Method: 1. Capture on primary channels 2. Filter for association/reassociation frames 3. Track client MAC moving between BSSIDs

Wireshark Filters: - Association Request: wlan.fc.type_subtype == 0x00 - Reassociation Request: wlan.fc.type_subtype == 0x02

4. Security Assessment

Purpose: Identify security weaknesses

Method: 1. Capture on all channels in use 2. Identify WPA/WPA2/WPA3 usage 3. Look for open networks or weak security

Wireshark Filter: wlan.rsn.version or wlan.wep.key

Note: Capturing encrypted data doesn't decrypt it. This is for network audit purposes.

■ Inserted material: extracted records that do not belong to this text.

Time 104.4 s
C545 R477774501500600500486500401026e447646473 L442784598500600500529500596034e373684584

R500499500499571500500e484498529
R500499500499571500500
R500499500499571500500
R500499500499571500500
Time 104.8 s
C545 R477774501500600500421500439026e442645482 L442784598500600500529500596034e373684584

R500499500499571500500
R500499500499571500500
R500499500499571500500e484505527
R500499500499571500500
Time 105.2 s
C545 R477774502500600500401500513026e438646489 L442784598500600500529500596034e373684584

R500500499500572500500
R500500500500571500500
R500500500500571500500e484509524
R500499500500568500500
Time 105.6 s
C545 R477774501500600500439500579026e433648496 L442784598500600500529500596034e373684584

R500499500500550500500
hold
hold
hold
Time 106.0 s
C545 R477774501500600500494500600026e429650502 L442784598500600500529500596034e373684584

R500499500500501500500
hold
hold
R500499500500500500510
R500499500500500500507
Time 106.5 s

5. Troubleshooting Connectivity

Purpose: Diagnose connection failures

Method: 1. Capture during connection attempt 2. Watch 4-way handshake: eapol 3. Identify authentication failures

See: Deauthentication reasons, failed associations, EAP failures

Analyzing Captures

Common Wireshark Filters

Beacon Frames (AP broadcasts):

wlan.fc.type_subtype == 0x08

Probe Requests (client searching):

wlan.fc.type_subtype == 0x04

Data Frames:

wlan.fc.type == 2

Specific SSID:

wlan.ssid == "YourNetworkName"

Specific Device (by MAC):

wlan.addr == 00:11:22:33:44:55

WPA Handshake:

eapol

Deauthentication:

wlan.fc.type_subtype == 0x0c

Viewing Statistics

In Wireshark:

Wireless → WLAN Traffic: - See all detected SSIDs and BSSIDs - Packet counts per network - Channel distribution

Statistics → Protocol Hierarchy: - Breakdown of frame types - Management vs. control vs. data frames

Statistics → Conversations: - Which devices are communicating - Data transfer amounts

Important Notes

Network Disruption

During Capture: - Selected Wi-Fi interface cannot access the internet - Any running downloads or connections on that interface are interrupted - Other interfaces (Ethernet, other Wi-Fi adapters) continue working

Use Case Recommendation: - Capture on secondary Wi-Fi adapter if available - Or accept temporary disconnection during capture

You May: - Capture on networks you own or have permission to monitor - Analyze your own wireless traffic - Perform authorized security assessments - Troubleshoot connectivity issues

You May Not: - Capture traffic on networks without authorization - Decrypt others' encrypted communications - Use captures for unauthorized access attempts - Violate wiretapping or eavesdropping laws

Always: Obtain proper authorization before capturing Wi-Fi traffic

Troubleshooting

"Wireshark Not Found"

Solution: 1. Download from https://www.wireshark.org 2. Install to /Applications/Wireshark.app 3. Restart PingStalker

"BPF Access Required"

Solution: 1. Click warning banner 2. Install ChmodBPF 3. Restart PingStalker 4. Verify /dev/bpf* devices exist with proper permissions

Capture Starts But No Packets

Causes: - Wrong channel selected - No traffic on selected channel - Interface not in monitor mode

Solutions: - Change to busier channel - Verify Wireshark shows monitor mode - Close Wireshark, and try again.


Wi-Fi Capture is a powerful tool for network analysis and troubleshooting. Use it responsibly and always with proper authorization. Combine with Wireless Details for comprehensive Wi-Fi analysis.